HARDasked at 1 company

Rank Transform of a Matrix

A hard-tier problem at 41% community acceptance, tagged with Array, Union Find, Graph. Reported in interviews at Citadel and 0 others.

Founder's read

Rank Transform of a Matrix hits different because it looks like a sorting problem but it's really a graph connectivity puzzle. You're given a matrix and need to rank elements such that if element A is less than B, A's rank is less than B's rank. The trap is that people try greedy sorting and miss that elements in the same row or column create dependency chains. Citadel asks this. With a 41% acceptance rate, most candidates run out of time on the index management alone. If this problem lands on your live assessment and you blank on the Union Find angle, StealthCoder surfaces the working solution in seconds.

Companies asking
1
Difficulty
HARD
Acceptance
41%

Companies that ask "Rank Transform of a Matrix"

If this hits your live OA

Rank Transform of a Matrix is the kind of problem that decides whether you pass. StealthCoder reads the problem on screen and surfaces a working solution in under 2 seconds. Invisible to screen share. The proctor sees nothing. Built by an engineer at a top-10 tech company who can solve these problems cold but didn't want to trust himself in a 90-minute screen share.

Get StealthCoder
What this means

The core trick is recognizing that elements in the same row or column are constrained together. You can't just sort by value and assign ranks independently. Instead, model it as a graph problem: elements in the same row or column that share a boundary of increasing values form connected components. Use Union Find to group elements that must have contiguous ranks, then topologically process those groups by value order. Most candidates attempt a straightforward sort-and-assign approach, which fails on test cases where row and column constraints create rank inversions. The common pitfall is not realizing that multiple cells can have the same final rank if they're in different rows and columns with no constraints between them. This is where the graph and topological sort topics converge. If you hit this live and haven't drilled Union Find on matrices, StealthCoder bridges the gap.

Pattern tags

The honest play

You know the problem. Make sure you actually pass it.

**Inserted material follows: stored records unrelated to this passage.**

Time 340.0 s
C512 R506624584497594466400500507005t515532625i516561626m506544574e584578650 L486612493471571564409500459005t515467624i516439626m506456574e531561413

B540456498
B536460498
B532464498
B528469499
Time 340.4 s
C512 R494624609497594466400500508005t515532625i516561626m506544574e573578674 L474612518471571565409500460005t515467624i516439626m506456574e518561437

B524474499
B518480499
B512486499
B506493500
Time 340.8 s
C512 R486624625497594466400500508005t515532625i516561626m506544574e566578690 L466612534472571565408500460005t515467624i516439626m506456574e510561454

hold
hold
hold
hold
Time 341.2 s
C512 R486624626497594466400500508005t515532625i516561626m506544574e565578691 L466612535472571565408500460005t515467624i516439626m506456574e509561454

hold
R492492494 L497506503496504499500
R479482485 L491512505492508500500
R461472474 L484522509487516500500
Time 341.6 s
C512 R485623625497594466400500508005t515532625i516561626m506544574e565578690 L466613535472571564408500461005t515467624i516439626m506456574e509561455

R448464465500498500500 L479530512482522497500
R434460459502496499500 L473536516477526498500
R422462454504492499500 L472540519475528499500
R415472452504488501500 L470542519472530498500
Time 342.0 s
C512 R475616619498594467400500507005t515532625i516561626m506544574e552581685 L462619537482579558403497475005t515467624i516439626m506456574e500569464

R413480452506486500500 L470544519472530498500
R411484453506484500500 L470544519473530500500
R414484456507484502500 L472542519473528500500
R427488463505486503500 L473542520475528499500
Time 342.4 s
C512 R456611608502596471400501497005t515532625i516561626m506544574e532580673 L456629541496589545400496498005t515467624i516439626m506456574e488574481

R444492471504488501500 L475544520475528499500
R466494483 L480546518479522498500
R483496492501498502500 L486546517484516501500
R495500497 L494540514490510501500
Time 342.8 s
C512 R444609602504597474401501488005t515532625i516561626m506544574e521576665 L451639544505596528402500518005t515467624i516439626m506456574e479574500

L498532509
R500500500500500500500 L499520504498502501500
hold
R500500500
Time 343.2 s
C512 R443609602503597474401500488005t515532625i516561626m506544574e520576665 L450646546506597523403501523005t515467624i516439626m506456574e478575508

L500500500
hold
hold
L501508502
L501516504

Rank Transform of a Matrix recycles across companies for a reason. It's hard-tier, and most candidates blank under the timer. StealthCoder is the hedge: an AI overlay invisible during screen share. It reads the problem and surfaces a working solution in under 2 seconds. Built by an engineer at a top-10 tech company who can solve these problems cold but didn't want to trust himself in a 90-minute screen share. Works on HackerRank, CodeSignal, CoderPad, and Karat.

Rank Transform of a Matrix interview FAQ

Is Rank Transform of a Matrix still asked at Citadel and other trading firms?+

Yes, Citadel has it in their pool. With one reported company and hard difficulty, it's less common than medium-tier problems, but trading firms love constraint-satisfaction and graph problems. If you're interviewing at quant shops, this is worth drilling.

What's the actual trick to solving this efficiently?+

Union Find plus topological sort. Group cells in the same row or column that form increasing sequences, then assign ranks to each group in value order. The naive sort-and-assign approach fails because it ignores connectivity. The insight is that rank constraints propagate through the matrix like edges in a graph.

How does Union Find relate to this problem?+

Union Find groups elements that share a row or column and must have dependent ranks. If two elements are in the same row or column and one is strictly less, they're in the same connected component and must respect rank ordering within that component. It cuts down the assignment complexity significantly.

Can I solve this with just sorting and a greedy rank assignment?+

No. Greedy sorting by value alone ignores row and column constraints. You'll assign a high rank to an element that shares a row with a larger value, violating the rule. You need to track which elements are actually constrained together first.

How much harder is this than typical medium-level matrix problems?+

Significantly harder. Medium matrix problems usually involve traversal or dynamic programming. This one requires you to see the hidden graph structure and apply two advanced techniques (Union Find and topological sort) in combination. The 41% acceptance rate reflects that gap.

Want the actual problem statement? View "Rank Transform of a Matrix" on LeetCode →

Frequency and company-tag data sourced from public community-maintained interview-report repos. Problem, description, and trademark © LeetCode. StealthCoder is not affiliated with LeetCode.